A small sister gallery, containing literature and statues related to the Famine, is located within a special section of the Arnold Bernhard Library on the Mount Carmel campus of Quinnipiac University itself.

==History==
The 8th President of Quinnipiac University John L. Lahey became invested in the history of the Famine in the 1990s. As encouraged by Murray Lender, Lahey began collecting artworks and documents related to the Famine. Ireland's Great Hunger Museum opened its doors in October 2012 at the site of a former public library and office building renovated into a museum space by Wyeth Architects. Grace O'Sullivan of NCAD in Dublin was the museum's inaugural curator, author Christine Kinealy its director, and Grace Brady of the Met its executive director.

Lahey stepped down from his position as president in 2018. By 2019, the museum was facing a lack of support and revenue. These problems were worsened by the COVID-19 pandemic and in August 2021, the university's board of trustees announced the museum would remain closed following a vote.

This decision has been met with ongoing opposition. Donors grew concerned over the fate of the artifacts in the museum, with some calling on the state attorney general's office to intervene. Lahey called it "disappointing and perplexing". A Norwalk-based committee Save Ireland's Great Hunger Museum was formed, who wrote an open letter to Lahey's successor Judy Olian and have held in-person demonstrations. The university released a statement assuring that the collection would not be sold and that a search for a new institution interested in publicly displaying it was underway.

In March 2022, it was announced the collection would move to Fairfield in partnership with the Gaelic-American Club (GAC), a plan that was unanimously voted for by the Quinnipiac Board of Trustees. A selective exhibition opened temporarily on Old Post Road that September and October, pending establishment of the new museum site.
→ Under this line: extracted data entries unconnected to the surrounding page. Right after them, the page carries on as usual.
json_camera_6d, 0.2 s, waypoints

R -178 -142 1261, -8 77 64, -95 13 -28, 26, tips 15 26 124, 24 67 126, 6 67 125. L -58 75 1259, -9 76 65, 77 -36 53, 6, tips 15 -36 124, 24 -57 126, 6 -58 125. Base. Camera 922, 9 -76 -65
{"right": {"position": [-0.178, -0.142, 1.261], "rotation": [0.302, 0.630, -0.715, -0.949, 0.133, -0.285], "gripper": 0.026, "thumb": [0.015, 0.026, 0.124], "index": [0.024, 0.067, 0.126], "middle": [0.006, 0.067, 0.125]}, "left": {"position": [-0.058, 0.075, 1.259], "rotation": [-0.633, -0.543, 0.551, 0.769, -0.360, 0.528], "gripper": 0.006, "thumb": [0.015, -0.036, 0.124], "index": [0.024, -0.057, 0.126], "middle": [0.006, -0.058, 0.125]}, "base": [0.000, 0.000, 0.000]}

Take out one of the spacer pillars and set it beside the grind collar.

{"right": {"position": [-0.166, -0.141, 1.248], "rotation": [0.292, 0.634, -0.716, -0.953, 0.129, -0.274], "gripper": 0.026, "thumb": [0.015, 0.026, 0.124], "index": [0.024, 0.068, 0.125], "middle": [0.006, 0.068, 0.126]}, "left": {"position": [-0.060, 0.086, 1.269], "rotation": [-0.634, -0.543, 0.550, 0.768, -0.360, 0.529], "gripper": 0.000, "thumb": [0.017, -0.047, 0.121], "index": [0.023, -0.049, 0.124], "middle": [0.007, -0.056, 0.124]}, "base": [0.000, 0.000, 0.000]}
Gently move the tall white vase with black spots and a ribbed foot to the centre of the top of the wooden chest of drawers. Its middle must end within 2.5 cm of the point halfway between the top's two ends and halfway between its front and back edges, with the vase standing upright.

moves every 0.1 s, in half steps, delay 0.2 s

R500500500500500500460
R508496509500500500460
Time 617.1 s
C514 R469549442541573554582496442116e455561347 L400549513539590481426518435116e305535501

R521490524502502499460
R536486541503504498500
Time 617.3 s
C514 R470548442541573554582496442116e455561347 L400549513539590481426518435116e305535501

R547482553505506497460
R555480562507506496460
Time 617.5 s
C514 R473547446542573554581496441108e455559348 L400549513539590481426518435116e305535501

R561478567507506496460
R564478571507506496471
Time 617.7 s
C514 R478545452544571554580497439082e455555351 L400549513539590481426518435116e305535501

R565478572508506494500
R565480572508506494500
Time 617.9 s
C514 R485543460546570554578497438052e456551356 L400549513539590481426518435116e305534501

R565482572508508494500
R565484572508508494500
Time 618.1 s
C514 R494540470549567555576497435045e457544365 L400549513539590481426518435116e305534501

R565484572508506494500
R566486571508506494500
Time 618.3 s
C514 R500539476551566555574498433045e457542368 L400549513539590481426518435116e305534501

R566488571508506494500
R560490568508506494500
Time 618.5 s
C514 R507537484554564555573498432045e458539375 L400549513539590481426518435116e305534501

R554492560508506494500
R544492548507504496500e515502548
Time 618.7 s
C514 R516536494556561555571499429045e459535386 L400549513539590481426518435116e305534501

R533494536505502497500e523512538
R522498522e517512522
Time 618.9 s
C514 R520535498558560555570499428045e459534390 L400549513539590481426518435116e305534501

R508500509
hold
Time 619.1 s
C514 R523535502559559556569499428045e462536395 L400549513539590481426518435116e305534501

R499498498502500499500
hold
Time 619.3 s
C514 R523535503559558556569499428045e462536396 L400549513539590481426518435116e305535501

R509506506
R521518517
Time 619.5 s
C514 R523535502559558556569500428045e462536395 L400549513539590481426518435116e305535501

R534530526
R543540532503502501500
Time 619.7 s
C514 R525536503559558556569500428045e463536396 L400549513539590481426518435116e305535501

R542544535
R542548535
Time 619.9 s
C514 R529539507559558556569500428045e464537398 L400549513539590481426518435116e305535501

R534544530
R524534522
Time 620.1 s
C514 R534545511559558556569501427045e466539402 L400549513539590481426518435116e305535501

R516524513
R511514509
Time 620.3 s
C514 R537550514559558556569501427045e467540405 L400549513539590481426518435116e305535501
It is now coordinated as the Ireland’s Great Hunger Museum of Fairfield.

==Collection==
Works by noted contemporary Irish artists are featured in the museum's permanent collection including internationally known sculptors John Behan, Rowan Gillespie and Éamonn O'Doherty; as well as contemporary visual artists, Robert Ballagh, Alanna O'Kelly, Brian Maguire and Hughie O'Donoghue. Featured paintings include several important 19th- and 20th‐century works by artists such as James Brenan, Daniel Macdonald, James Arthur O'Connor and Jack B. Yeats.

Ireland's Great Hunger Museum at Quinnipiac University publishes a series of booklets called Famine Folios, a unique resource for students, scholars and researchers, as well as general readers, covering many aspects of the Famine in Ireland from 1845 to 1852 — the worst demographic catastrophe of 19th-century Europe. The essays are interdisciplinary in nature, and make available new research in Famine studies by internationally established scholars in history, art history, cultural theory, philosophy, media history, political economy, literature and music.

This publication's initiative was devised to augment the museum experience, and is part of the museum's commitment to making its collection accessible to audiences of all ages and levels of educational interest. The pamphlets are produced to the highest level, beautifully illustrated with works from the museum and related collections. It ensures that audiences have access to the latest scholarship as it pertains to both the historical and contemporary dimensions of the collection.